Jonathan Dunn

No. 71, 77
- Position: Offensive tackle

Personal information
- Born: December 12, 1981 (age 44) Norfolk, Virginia, U.S.
- Listed height: 6 ft 7 in (2.01 m)
- Listed weight: 324 lb (147 kg)

Career information
- High school: Tallwood (Virginia Beach, Virginia)
- College: Virginia Tech
- NFL draft: 2005: 7th round, 217th overall pick

Career history
- Cleveland Browns (2005); New York Giants (2006–2007)*; Hamburg Sea Devils (2006); Detroit Lions (2007–2008)*;
- * Offseason or practice squad member only

Awards and highlights
- Second-team All-ACC (2004);

= Jon Dunn =

American football player (born 1981)

Jonathan Paul Dunn (born December 12, 1981) is an American former professional football offensive tackle. He was selected by the Cleveland Browns in the seventh round of the 2005 NFL draft. He played college football at Virginia Tech.
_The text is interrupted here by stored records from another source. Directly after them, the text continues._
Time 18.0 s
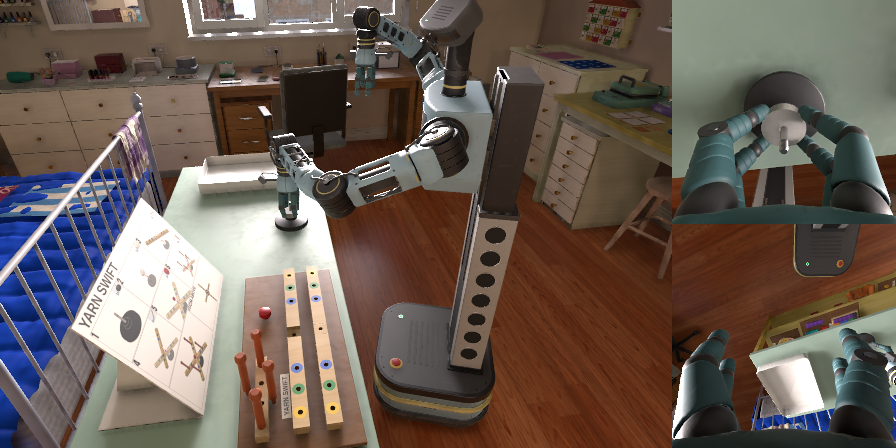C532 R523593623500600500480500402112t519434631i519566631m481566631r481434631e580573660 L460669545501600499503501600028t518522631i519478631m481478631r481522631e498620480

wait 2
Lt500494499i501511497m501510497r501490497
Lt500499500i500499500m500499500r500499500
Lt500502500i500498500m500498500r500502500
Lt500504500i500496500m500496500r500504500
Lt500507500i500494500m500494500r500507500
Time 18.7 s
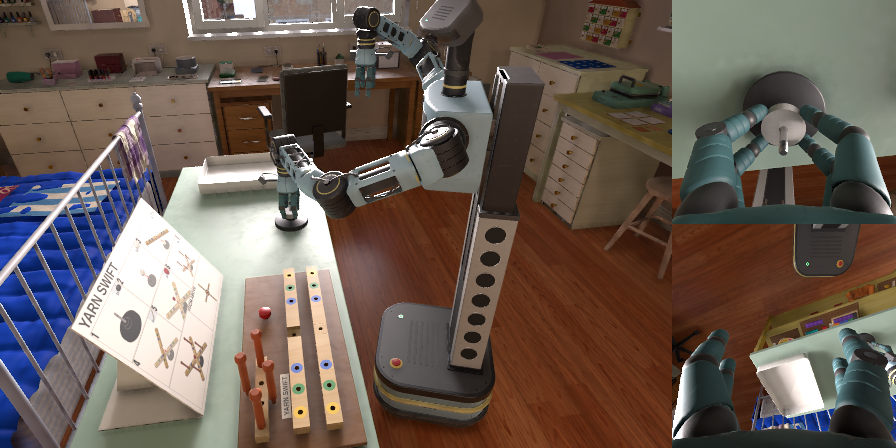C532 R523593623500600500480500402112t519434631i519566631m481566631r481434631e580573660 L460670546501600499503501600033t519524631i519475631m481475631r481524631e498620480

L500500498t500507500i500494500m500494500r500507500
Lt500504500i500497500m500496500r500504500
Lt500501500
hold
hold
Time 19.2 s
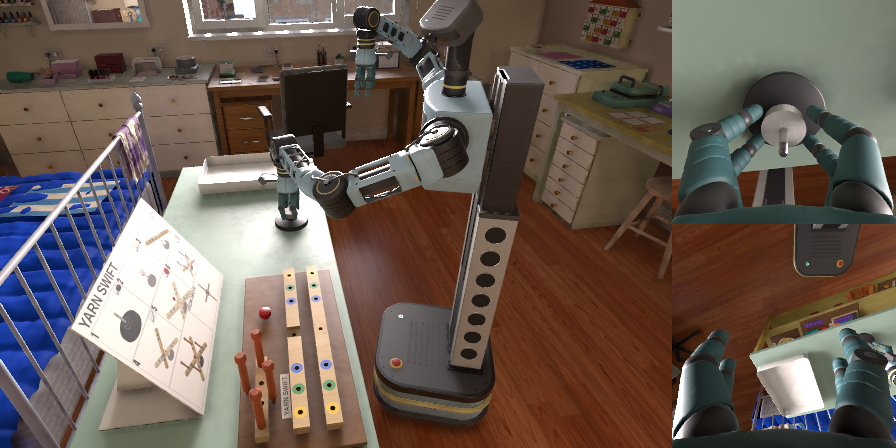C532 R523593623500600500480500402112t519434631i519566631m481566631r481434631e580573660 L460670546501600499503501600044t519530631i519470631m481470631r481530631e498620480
Dunn was also a member of the New York Giants and Detroit Lions.

==Early life==
Dunn attended Tallwood High School in Virginia Beach, Virginia. He earned All-America honors from SuperPrep, Prep Star and Tom Lemming's Prep Football Report as a senior and was rated the No. 35 offensive line prospect in the nation by SuperPrep and the ninth-best player in Virginia. Listed as the best offensive lineman in the state and the seventh-best overall prospect in Virginia by The Roanoke Times. Lettered three seasons in football and saw most of his action as an offensive tackle. Also received some playing time at defensive tackle and as a long snapper. Earned all-district honors his junior and senior seasons and was named all-eastern region in his final year. Had eight tackles and two sacks in limited defensive duty in 1999.

==College career==
Dunn worked at right tackle with the scout team while redshirting in 2000 at Virginia Tech. He played in ten games as a redshirt freshman in 2001, seeing action on offense in nine of those contests. He played in every game in 2002, starting seven contests at the right tackle position. Dunn collected 22 knockdowns and graded 80.3 percent for blocking consistency that campaign. In 2003, he started all 12 games he played in, missing the Central Florida game. Dunn would go on to register 23 knockdown blocks and grade 83 percent while participating in 716 plays that year. As a senior, he earned second-team All-Atlantic Coast Conference honors. He again lined up at right tackle, making a career-high 34 knockdowns. Dunn was on the field for 793 plays as a senior and received an 82 percent grade for blocking consistency.